To make it worse our home life has not become miraculously more organised since making this commitment.  There is still a massive amount of washing to be folded and packed away, the floors need vacuuming and mopping and I have not embarked on my juicing, bread making and homemade baking as I desire.  Life is pretty much the same as before I just have absolutely no money and feel more tired than ever before.  I’m not sure this was the plan.

 
Anyway, despite the immediate shortcomings of my plan I am determined to continue with the experiment, I hope I have made the right decision, and even if it takes 20 years to reap the rewards, if there are any rewards to reap, I hope I have the courage and conviction to try and live my life the way I feel I have been created to live it.  Wish me luck.

Friday 12 October 2012

Does your life resemble art?


“This particular artwork is lacking in detail, the perspective is unusual and there does not seem to be a strong focus but it is light and draws in the eye, there is something captivating yet indescribable about the piece”. If my life was art I think this is what an art critic might say. 

 
Often everyday life sucks the air right out of my lungs, the weight of responsibility is heavy on my shoulders and I get exhausted thinking about what needs to be done, before I have even done anything.  I get so bogged down in and consumed by what I think I ought to be doing and this, along with the guilt of not doing most of it,  has consumed most of my life to date. 
 

Recently I have found it necessary to strip my life right back to the core, which for me is God, family, love and relationships.  I am struggling with the process.  I feel lazy and irresponsible dropping off all my commitments but I genuinely feel they were distracting me from what is truly important, the joy of living.  All I want to do is praise and worship my heavenly Father; nurture, recognise and enjoy Mother Earth and love my husband, children, family and friends with all my heart.  For me, these things require all my time and effort. 

 
Money, my little earthly brain says, oh but what about the money, how are you going to make money and I don’t know.   I feel so abundantly blessed in so many ways that I feel I am doing an injustice to bring money into my life equation.  Easy enough for me to say, I’ve always had enough money for anything I have ever needed.  Money has seemed to take care of itself in my life, so far anyway, so I will continue not to focus on or worry about that.  In making that statement I feel incredibly irresponsible and selfish but I just don’t feel I was created to focus on money, but see how it has hijacked my thinking right here, I’m going to move on.

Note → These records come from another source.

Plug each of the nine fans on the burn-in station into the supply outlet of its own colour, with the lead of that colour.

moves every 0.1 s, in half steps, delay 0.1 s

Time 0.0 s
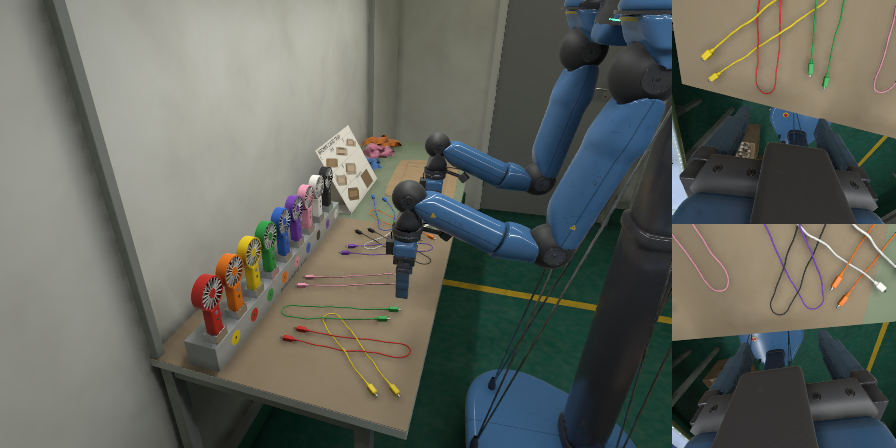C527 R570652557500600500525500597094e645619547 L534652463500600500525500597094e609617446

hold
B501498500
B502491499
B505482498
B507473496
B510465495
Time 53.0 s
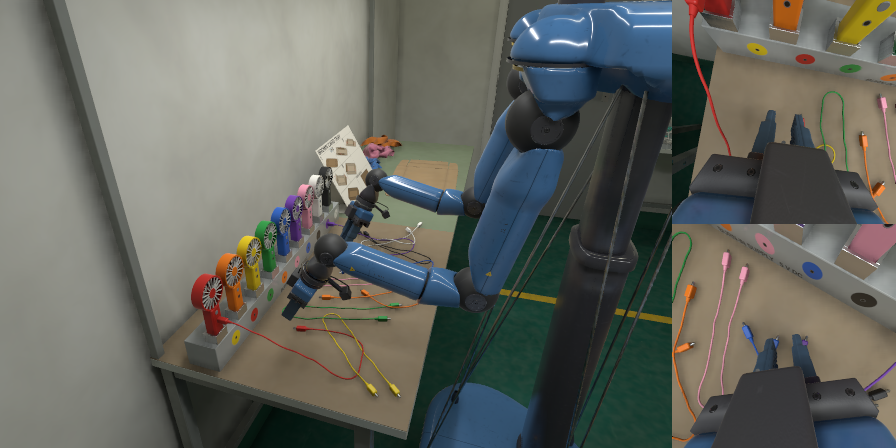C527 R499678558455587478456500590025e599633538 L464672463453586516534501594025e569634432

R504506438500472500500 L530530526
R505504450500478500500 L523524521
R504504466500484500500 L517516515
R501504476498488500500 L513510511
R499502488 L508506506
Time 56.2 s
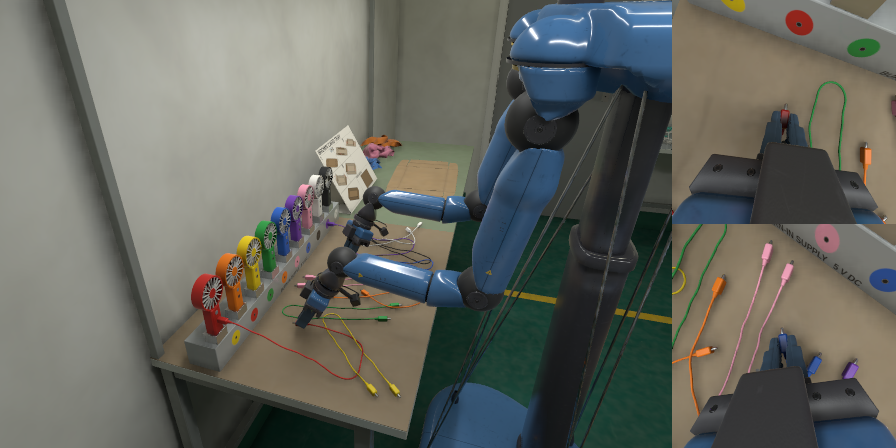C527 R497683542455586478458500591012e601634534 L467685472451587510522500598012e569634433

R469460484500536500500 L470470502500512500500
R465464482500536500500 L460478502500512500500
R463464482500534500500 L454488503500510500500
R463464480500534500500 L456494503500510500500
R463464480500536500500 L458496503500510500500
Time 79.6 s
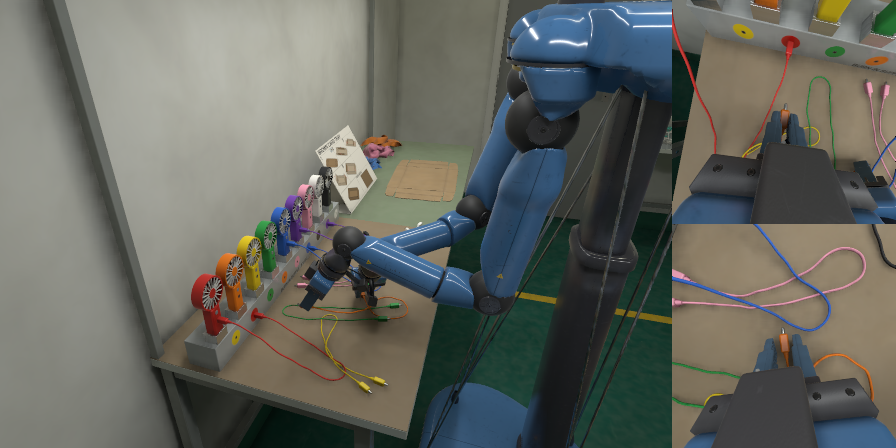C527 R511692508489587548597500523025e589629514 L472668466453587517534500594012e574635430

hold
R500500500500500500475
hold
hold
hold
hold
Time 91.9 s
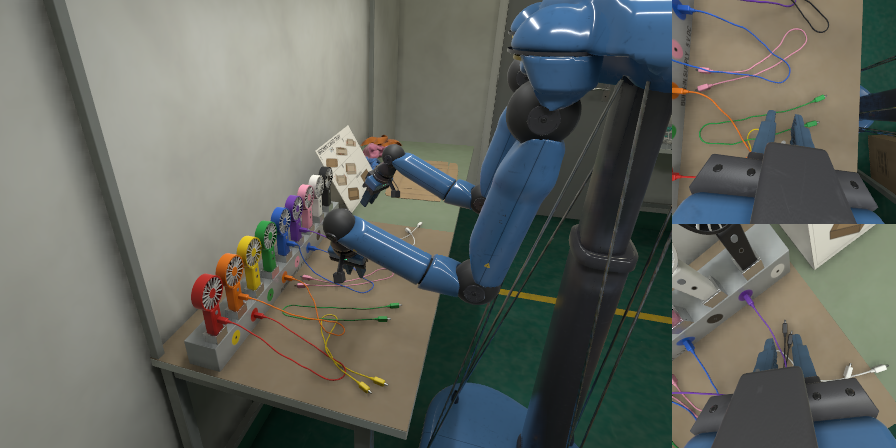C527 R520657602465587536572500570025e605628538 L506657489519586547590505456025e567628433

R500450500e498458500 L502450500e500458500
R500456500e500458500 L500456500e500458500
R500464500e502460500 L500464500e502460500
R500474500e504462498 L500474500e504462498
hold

So, as I sit here in my pyjamas at 8:20am, my children play noisily on the deck, my husband is driving his beat up old tractor around his paddock just because he can, the washing machine is going, the breakfast dishes are stacked in the sink, the sky is blue, the air is warm, the birds are singing and I am going to go and plant trees along our driveway.  I will try not to think about all the other things I should be doing, everything that needs to get done next week, what I will cook for dinner, what people would think if they came to visit right now, all the things I would love to have and I will try to block out the insecurities, the fears, the worry and just live in the moment.  I will appreciate and recognise all the blessings that surround me, right now.


If I can learn to do this with every minute than my life might resemble art, and wouldn’t that be magnificent.  I know my life has been created by an amazing artists on a spectacularly amazing canvas, so what am I waiting for?  What do you think, does your life look like art?